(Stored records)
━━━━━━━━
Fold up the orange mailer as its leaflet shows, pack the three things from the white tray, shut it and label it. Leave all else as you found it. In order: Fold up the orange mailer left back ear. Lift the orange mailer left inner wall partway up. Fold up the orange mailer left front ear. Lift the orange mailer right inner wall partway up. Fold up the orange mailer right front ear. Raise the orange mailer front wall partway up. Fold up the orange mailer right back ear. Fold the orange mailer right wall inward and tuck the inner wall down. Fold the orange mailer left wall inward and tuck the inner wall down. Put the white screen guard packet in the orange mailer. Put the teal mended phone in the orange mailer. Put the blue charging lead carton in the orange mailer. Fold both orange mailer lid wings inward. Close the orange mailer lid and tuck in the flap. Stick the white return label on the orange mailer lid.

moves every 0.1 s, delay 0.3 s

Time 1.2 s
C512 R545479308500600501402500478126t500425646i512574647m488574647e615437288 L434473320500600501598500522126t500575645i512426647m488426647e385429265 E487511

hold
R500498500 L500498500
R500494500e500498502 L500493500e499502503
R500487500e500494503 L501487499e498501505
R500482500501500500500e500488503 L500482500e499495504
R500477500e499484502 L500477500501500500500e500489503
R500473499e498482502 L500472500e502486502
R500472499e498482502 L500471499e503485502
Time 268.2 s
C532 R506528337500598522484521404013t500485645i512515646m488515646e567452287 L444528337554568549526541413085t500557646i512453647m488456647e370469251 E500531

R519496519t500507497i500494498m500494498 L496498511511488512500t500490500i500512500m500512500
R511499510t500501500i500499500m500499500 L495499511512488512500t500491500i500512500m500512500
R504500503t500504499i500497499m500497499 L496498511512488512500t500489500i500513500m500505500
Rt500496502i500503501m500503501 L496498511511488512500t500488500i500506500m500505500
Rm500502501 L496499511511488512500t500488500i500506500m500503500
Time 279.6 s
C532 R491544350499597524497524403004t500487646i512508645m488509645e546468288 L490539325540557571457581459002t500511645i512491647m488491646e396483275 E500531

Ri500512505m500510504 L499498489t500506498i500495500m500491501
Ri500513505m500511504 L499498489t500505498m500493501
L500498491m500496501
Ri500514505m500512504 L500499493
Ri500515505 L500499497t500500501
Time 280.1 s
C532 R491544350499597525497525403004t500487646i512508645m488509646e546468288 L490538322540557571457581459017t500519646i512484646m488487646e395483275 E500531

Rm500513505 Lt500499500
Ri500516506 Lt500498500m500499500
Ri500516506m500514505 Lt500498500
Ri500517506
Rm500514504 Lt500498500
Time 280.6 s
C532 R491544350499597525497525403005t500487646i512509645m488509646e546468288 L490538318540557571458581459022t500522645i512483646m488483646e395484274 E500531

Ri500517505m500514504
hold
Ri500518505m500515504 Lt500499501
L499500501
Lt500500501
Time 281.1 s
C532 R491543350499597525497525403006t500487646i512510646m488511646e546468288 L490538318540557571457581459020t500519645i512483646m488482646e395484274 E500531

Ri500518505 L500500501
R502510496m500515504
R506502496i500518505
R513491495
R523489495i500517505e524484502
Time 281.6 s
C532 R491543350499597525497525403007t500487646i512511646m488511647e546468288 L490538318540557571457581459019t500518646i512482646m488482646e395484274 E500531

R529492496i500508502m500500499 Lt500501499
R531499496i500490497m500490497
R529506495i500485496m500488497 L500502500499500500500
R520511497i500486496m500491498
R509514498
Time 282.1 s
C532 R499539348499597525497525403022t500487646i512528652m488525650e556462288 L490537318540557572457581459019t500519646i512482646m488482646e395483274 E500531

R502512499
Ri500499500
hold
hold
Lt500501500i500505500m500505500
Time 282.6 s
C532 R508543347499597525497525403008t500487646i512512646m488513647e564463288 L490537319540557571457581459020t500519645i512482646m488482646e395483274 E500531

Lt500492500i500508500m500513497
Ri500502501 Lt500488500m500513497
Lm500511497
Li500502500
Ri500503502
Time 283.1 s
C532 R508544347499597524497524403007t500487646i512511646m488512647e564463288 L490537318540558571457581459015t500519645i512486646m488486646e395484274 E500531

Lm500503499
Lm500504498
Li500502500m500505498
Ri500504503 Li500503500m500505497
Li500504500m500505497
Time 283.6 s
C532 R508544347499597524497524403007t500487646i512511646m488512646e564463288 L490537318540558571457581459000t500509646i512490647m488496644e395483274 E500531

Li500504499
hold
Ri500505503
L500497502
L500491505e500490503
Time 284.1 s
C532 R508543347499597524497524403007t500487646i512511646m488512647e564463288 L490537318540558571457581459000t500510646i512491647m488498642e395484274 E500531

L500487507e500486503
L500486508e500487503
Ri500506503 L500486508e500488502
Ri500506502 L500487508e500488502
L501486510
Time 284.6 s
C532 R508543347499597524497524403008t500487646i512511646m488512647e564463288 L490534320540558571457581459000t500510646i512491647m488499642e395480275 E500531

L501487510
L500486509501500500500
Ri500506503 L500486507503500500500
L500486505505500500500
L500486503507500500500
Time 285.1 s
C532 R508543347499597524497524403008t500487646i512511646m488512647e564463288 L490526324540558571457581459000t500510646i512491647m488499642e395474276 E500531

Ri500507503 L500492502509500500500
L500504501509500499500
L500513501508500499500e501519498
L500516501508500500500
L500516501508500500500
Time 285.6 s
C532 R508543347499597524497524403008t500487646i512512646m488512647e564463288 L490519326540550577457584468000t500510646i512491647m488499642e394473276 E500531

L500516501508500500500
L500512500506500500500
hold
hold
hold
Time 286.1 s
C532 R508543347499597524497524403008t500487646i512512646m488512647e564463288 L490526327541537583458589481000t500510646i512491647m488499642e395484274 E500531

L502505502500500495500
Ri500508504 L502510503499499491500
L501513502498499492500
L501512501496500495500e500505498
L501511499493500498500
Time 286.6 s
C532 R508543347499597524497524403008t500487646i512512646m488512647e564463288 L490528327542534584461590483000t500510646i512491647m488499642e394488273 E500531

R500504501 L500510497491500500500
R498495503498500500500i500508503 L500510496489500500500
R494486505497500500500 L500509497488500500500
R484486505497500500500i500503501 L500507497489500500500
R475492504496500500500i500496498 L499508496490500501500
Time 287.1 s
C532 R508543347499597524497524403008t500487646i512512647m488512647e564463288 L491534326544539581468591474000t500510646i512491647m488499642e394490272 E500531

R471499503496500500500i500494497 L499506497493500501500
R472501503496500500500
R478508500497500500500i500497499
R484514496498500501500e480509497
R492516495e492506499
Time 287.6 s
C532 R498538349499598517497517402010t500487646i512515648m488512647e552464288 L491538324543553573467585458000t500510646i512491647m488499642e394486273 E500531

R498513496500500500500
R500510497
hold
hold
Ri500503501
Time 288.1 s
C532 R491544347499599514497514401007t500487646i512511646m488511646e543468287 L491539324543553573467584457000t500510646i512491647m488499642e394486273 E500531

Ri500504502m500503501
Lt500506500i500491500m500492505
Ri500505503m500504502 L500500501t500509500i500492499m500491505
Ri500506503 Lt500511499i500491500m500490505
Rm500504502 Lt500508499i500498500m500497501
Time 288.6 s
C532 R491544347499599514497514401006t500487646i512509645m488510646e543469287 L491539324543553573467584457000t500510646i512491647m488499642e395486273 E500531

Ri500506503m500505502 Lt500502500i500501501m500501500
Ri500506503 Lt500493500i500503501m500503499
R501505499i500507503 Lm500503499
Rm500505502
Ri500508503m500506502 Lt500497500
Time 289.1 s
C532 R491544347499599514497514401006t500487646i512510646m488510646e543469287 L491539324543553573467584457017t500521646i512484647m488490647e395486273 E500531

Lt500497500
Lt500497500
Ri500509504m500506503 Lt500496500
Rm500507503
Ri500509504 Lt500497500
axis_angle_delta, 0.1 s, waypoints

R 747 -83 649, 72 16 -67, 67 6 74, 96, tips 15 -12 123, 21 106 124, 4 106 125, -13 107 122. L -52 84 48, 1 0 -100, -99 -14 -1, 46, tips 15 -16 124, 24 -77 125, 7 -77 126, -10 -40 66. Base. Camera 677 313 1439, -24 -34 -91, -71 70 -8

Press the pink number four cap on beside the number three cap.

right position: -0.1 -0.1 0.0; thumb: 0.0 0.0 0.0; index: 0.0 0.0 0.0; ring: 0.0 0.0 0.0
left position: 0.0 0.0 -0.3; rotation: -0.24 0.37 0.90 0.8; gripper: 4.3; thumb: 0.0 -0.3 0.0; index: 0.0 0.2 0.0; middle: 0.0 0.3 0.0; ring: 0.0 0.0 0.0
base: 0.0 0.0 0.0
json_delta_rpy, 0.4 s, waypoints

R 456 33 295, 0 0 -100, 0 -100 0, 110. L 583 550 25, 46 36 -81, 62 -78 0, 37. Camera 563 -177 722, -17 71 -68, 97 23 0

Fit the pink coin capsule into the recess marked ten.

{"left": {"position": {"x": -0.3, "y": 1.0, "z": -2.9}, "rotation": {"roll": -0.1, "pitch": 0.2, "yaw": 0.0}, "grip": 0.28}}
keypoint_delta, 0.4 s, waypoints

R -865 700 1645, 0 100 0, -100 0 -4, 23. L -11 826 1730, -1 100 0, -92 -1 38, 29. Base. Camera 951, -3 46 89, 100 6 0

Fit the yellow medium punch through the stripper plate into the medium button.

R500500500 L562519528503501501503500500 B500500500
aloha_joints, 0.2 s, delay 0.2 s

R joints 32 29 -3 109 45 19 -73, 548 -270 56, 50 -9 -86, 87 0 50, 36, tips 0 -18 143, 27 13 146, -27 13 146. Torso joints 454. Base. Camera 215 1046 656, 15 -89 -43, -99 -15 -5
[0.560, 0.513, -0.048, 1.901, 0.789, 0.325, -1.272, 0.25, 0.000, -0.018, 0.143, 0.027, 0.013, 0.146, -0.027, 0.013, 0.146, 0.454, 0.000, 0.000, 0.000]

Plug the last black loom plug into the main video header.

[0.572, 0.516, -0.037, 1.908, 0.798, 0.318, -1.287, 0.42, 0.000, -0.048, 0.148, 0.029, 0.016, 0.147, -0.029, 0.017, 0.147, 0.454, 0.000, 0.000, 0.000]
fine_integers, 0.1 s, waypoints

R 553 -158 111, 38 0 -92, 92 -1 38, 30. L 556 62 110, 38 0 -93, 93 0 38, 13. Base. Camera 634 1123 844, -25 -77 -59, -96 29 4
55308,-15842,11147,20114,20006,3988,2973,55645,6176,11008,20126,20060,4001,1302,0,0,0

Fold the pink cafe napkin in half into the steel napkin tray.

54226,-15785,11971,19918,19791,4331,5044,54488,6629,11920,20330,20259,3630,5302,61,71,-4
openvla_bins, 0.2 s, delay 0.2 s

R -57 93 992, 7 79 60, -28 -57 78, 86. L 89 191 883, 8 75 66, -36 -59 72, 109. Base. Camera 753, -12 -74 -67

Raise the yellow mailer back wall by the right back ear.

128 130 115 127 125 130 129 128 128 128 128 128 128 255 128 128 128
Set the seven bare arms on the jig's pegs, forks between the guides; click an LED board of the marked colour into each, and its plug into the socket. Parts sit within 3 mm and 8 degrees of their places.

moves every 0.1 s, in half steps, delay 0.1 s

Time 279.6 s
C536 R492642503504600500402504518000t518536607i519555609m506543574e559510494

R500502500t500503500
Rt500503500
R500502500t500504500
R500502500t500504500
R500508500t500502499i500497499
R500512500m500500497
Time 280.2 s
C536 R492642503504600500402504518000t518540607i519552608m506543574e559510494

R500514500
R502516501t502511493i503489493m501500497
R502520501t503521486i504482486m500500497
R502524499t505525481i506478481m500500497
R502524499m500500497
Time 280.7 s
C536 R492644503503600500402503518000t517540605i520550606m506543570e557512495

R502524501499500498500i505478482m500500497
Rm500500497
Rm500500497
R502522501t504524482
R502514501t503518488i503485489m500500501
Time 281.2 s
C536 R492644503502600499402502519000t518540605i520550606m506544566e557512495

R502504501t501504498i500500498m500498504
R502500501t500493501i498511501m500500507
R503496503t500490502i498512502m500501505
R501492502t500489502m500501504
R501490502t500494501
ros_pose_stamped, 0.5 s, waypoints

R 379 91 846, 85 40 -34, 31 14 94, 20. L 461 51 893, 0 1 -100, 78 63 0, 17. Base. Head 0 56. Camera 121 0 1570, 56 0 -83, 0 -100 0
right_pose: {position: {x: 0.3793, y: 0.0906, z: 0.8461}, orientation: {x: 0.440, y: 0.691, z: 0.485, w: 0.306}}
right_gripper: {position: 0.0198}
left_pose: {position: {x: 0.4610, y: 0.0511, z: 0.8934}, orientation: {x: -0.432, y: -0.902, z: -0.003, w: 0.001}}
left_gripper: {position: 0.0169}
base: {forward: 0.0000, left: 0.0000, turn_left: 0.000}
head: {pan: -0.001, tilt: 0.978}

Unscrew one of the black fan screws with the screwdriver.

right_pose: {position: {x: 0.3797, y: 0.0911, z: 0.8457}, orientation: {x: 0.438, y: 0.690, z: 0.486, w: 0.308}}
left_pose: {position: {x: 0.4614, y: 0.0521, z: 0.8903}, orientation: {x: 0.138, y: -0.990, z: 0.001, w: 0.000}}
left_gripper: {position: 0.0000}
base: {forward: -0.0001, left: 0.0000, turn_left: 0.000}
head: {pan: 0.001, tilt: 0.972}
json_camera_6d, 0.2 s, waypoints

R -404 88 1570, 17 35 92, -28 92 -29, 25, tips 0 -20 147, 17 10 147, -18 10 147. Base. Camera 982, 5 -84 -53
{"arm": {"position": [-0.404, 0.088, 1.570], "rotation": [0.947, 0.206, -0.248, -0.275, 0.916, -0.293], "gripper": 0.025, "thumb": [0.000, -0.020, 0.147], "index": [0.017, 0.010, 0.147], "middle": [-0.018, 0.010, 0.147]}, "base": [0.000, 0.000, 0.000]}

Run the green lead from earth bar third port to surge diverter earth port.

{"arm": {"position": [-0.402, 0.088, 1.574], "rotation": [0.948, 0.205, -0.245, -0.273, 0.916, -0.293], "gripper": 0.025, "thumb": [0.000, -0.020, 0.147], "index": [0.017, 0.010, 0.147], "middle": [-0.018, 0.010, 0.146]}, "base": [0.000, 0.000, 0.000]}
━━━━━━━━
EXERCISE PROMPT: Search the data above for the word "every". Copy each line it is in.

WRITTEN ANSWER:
moves every 0.1 s, delay 0.3 s
moves every 0.1 s, in half steps, delay 0.1 s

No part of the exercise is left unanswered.